Yeah, sure. Good morning. Thanks for taking the question. So just a quick one on your horizontal well length. So it looks like your wells got quite a bit longer in 2023 just after years of being reasonably flat. Do you see that increasing further in 2024 just with the Repsol lands and what some of the other operators are doing? And then how do you kind of balance that longer horizontal well just with overall inventory numbers, which would, of course, come down a bit with longer wells?
Well, maybe get Riley to answer that question here. I think, generally speaking, our location counts would include what we expect to drill for length, but maybe Riley's on our reserve report anyway, which looks like.
Yeah. So I mean, I would expect that our horizontal length will continue to increase slightly here over the next couple of years. The quantity of wells in our program that sort of qualify as extended reach is going up. Obviously, with the addition of the Repsol lands, it kind of gave us, obviously, a reset. And so what we've been able to book on those lands is actually mostly, call it, mile and a half and two-mile wells. So yeah, so over the next little while here, I would expect that number to keep creeping upwards. And then just as far as what was booked, it is reflective of how we're going to attack it. We went through a process a few years ago of trying to sort of correct our reserve books to sort of how we were actually drilling wells.

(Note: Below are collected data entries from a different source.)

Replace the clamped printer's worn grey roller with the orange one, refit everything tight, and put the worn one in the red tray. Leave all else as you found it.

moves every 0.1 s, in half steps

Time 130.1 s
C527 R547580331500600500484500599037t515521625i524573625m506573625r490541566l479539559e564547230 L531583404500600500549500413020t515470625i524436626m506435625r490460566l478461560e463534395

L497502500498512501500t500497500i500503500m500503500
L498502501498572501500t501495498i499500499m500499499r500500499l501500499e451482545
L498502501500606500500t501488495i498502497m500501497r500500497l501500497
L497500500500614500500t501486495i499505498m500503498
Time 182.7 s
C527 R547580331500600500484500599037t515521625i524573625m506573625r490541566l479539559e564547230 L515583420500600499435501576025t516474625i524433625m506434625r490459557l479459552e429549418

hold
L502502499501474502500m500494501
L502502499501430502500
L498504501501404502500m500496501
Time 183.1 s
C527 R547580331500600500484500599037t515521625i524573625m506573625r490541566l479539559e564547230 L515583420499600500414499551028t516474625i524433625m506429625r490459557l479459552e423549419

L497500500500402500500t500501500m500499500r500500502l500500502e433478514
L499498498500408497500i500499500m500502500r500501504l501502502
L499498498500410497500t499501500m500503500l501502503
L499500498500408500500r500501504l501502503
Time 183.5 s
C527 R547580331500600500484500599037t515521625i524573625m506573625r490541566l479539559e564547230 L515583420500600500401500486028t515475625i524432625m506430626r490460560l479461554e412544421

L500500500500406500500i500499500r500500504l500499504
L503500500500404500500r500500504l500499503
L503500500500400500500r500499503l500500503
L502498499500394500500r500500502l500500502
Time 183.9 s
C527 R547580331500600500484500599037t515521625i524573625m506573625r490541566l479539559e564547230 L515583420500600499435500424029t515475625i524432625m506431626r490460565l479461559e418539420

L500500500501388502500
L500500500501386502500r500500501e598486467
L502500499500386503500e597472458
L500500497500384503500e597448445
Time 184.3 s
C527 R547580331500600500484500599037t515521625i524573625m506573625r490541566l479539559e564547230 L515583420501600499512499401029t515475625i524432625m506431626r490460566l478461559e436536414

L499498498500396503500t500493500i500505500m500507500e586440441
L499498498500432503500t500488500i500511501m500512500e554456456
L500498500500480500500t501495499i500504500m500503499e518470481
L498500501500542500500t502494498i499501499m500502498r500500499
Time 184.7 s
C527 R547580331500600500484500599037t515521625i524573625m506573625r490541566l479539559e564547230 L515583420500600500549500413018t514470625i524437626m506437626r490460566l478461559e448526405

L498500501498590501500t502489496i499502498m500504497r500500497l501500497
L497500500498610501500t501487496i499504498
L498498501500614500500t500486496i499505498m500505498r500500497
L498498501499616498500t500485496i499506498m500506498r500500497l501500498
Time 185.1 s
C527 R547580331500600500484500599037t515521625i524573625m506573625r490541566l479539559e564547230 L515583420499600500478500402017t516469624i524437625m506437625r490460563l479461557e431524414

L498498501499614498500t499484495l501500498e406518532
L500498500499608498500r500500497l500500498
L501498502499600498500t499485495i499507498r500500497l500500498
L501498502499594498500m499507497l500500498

By virtue of how we booked the Repsol assets and everything else this year, it is fairly reflective of the longer laterals in the reserves, so.
Great. Thanks, guys.
Thanks, Michael.
Thank you. One moment for our next question. Our next question comes from Gerry McCahey, an investor. Your line's now open.
Yes. My first question pertains to the pre and post-Repsol comparison of the value of our liquids. Before Repsol, the numbers seemed to be 11%-12% liquids, and now the number seems to be, percentage-wise, on a volume basis, a little bit higher. My question is, rather than looking on it on a volume basis, we would look at it on an economic basis as measured by the dollar value of the liquids. It's my impression that the dollar value of the liquids, proportionally for the addition, would have declined because the Repsol liquids are a different combination of; there's more lower-value components to the liquids, if that. I don't know if I've said that right, but I'm just interested in if that is correct and how we should look at that in terms of the numbers.
The ethane in the Repsol lands, for instance, is a lower value than the percentage condensate in the legacy Peyto production.
Yeah. Hi, Gerry. So just to frame that a little bit, so we bought 23,000 barrels, of which 75% are gas and 25% were liquids. But as you point out, a fair bit of that - and it was in the original presentation - is or not a fair bit, but some of it is about 2,000 barrels of the liquids is ethane. So from a value perspective, essentially gas value. And one of the things that Todd was referring to was moving some gas from the Wild River area down into Edson is, in fact, to change that up a little bit here. And we're going to rather than paying someone to remove ethane, which we really get not much more value, this would be a cost-savings matter.
In the second quarter, we plan to move the volumes that we normally would be sending over to that deep-cut facility down through to Edson instead. So that'll help increase our utilization at Edson, and it will also lower our cost structure. So that will sort of right itself in time here as we remove less of the ethane from our gas stream. So minor impact on liquids volumes, but essentially probably an increase, if you think about it, an increase in value to us, right?
Right. Okay. That's great. And just a couple of quick follow-ups. I noticed in the MD&A that the hedging that's been done since the end of the quarter on the gas side was pretty limited, 20,000 gigajoules for April 1, 2026 to October 26, 2026. That would be slower than the normal pace that we've seen in the past. So I'm just curious if that represents any change in the approach or if it's well, I'll let you answer that. Sorry.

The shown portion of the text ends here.